At the sound of my voice, he looks up from inspecting his bicycle and shakes my hand. A grin breaks across his face, as if to say, Another reporter, you sonofabitch.

“I can't talk now,” he says. “How's tomorrow?”

That's more a statement than a question when Milton Street says it. We agree to meet at 10 a.m. in the Marriott lobby, but the morning passes without so much as a sighting. All I get is what turns out to be the only statement he'll deliver — a voicemail, recorded at 10:36 a.m.:

“This is Milton Street calling. Sorry I was supposed to meet you this morning, man. I woke up this morning, my throat is all sore, like I'm getting some kind of cold or something.” With some hesitation, Milton recites his cell-phone number, then continues: “Again, I apologize for not meeting you, but my throat is sore as hell. Talk to ya.”

Even with his number, I find I'm still on Milton Time, which occupies some otherworldly plane between Eastern Standard and a galaxy far, far away. Messages go unreturned. Junior and Minnick tell me he's either ill or in meetings. Early in the week, Milton has a bad reaction to seafood and spends a night at Hahnemann. Days later, Fordham's 32-year-old sister succumbs to a brain tumor. Top to bottom, side to side, it's been a tough year for the Street family.

A return trip to Moorestown finds Junior outside in his white BMW, pledging to speak with his father for me. The next morning, Junior says Milton is in another meeting, but they'll call back. The phone never rings. I want to like Milton. I want to believe Junior when he tells me they did nothing wrong, that the Mayor killed their deal on only the appearance of impropriety, not on any sound evidence. Then I imagine how sweet Milton's pitches sound now to guys who need a guide through Philadelphia's municipal labyrinth: “I gave my brother $1 million out of my own pocket by giving up this contract,” he can say. “You think he doesn't owe me something when he's re-elected?”

One may argue that indiscretions resulting in a greater good for many are sins worth absolving. Such an argument is much harder to make two decades later, when all the sleight-of-hand, sidestepping and righteous entitlement leads to the fattening of just one pocket. Perhaps Milton could have been saved if his brother had put his foot down years ago, when all that was at stake was Milton's reputation and his livelihood and not a mayor's race. John's tough love might juice his polls a bit, but it comes too late to do Milton any good.
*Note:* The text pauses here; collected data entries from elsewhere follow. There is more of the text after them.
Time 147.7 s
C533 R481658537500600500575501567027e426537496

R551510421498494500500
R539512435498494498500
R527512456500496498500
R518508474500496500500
Steelworker, caddie, wig salesman, Mister Softee driver, hot-dog vendor, activist, senator, would-be dog-catcher, convict, consultant — the mystery is not whether Milton will be back, but what he'll become next. If John Street retains control of the city, he'll have four years to make his brother happy again, or at least to try to keep him quiet. If he loses, Milton could sue the city to reclaim his contract. Notlim is on its last legs either way, but as long as Milton can get out of bed in the morning, you can count on hearing from him again as soon as he needs to talk. Milton's got to make a living, you know.